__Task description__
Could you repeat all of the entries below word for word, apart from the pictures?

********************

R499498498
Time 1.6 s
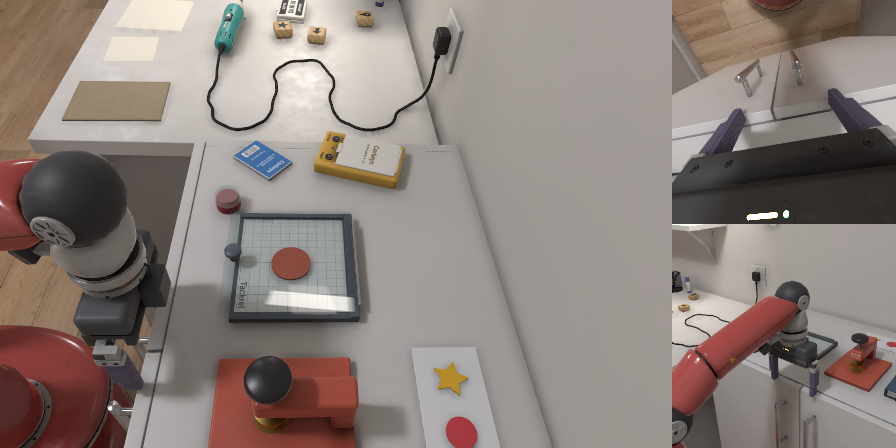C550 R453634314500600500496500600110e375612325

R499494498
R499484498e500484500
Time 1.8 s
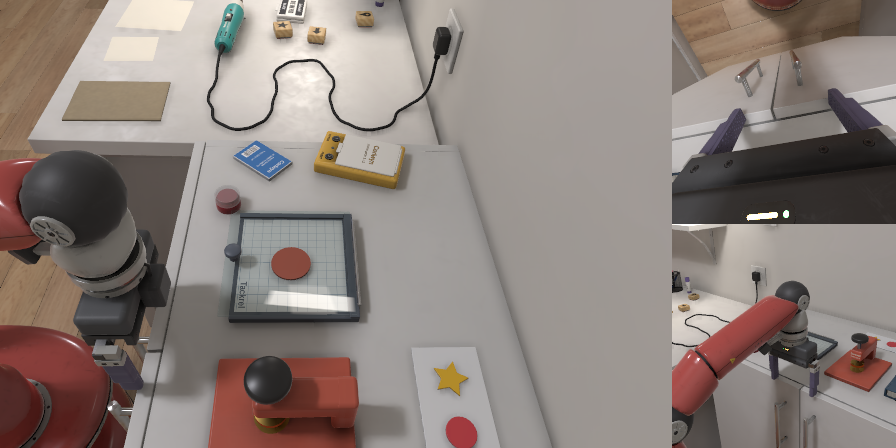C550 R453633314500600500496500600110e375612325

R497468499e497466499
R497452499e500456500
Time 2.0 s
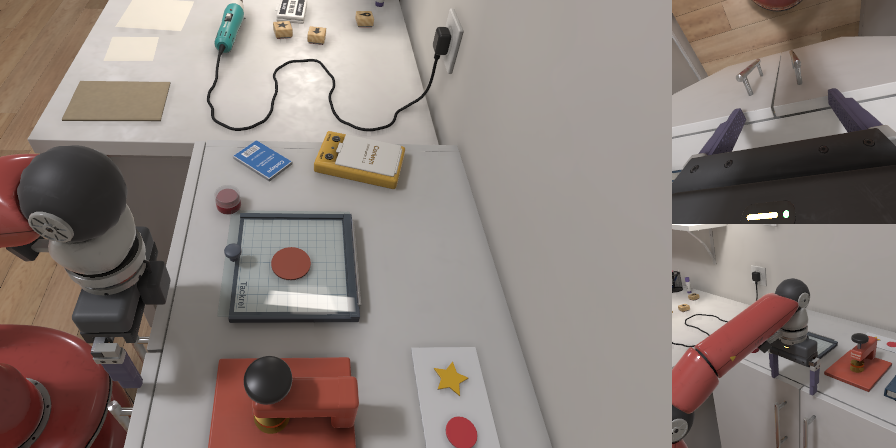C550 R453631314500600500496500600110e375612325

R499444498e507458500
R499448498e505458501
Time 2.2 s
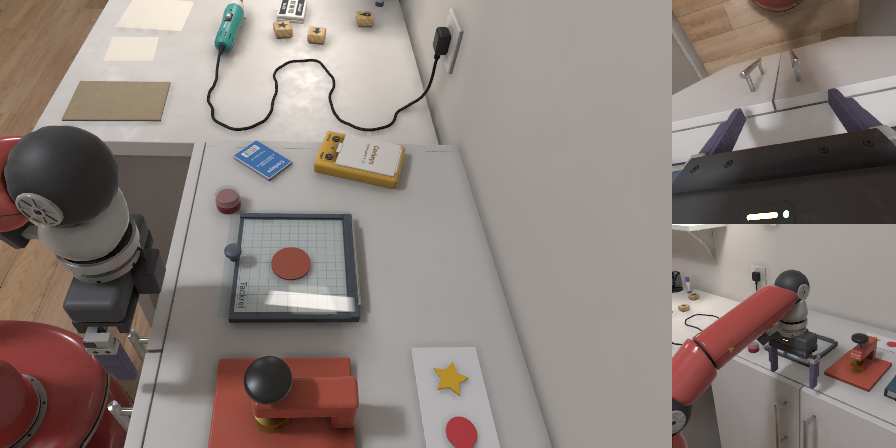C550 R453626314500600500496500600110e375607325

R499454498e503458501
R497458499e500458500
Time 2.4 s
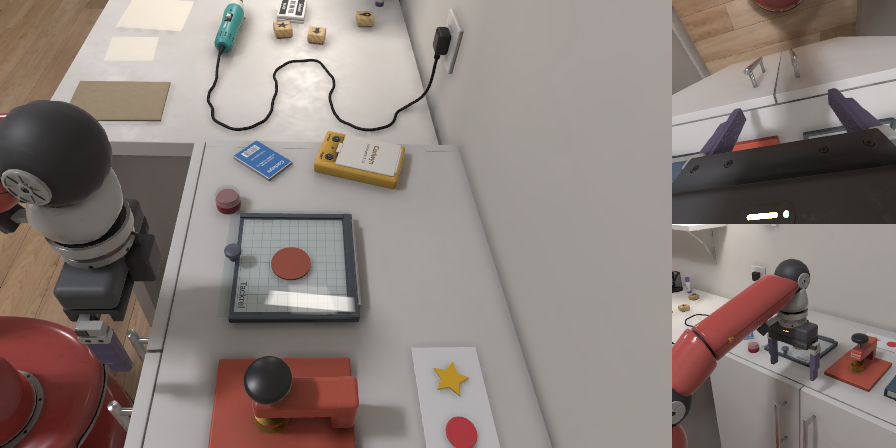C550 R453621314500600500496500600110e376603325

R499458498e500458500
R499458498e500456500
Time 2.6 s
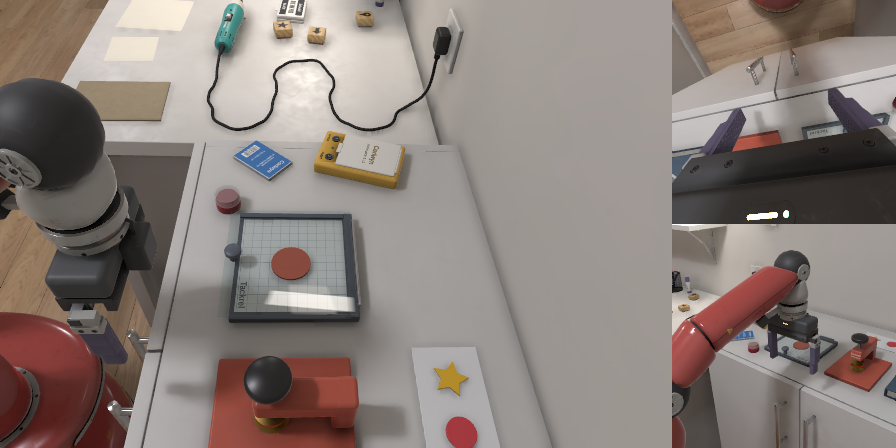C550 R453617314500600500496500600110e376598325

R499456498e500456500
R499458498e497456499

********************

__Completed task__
R499498498
Time 1.6 s
C550 R453634314500600500496500600110e375612325

R499494498
R499484498e500484500
Time 1.8 s
C550 R453633314500600500496500600110e375612325

R497468499e497466499
R497452499e500456500
Time 2.0 s
C550 R453631314500600500496500600110e375612325

R499444498e507458500
R499448498e505458501
Time 2.2 s
C550 R453626314500600500496500600110e375607325

R499454498e503458501
R497458499e500458500
Time 2.4 s
C550 R453621314500600500496500600110e376603325

R499458498e500458500
R499458498e500456500
Time 2.6 s
C550 R453617314500600500496500600110e376598325

R499456498e500456500
R499458498e497456499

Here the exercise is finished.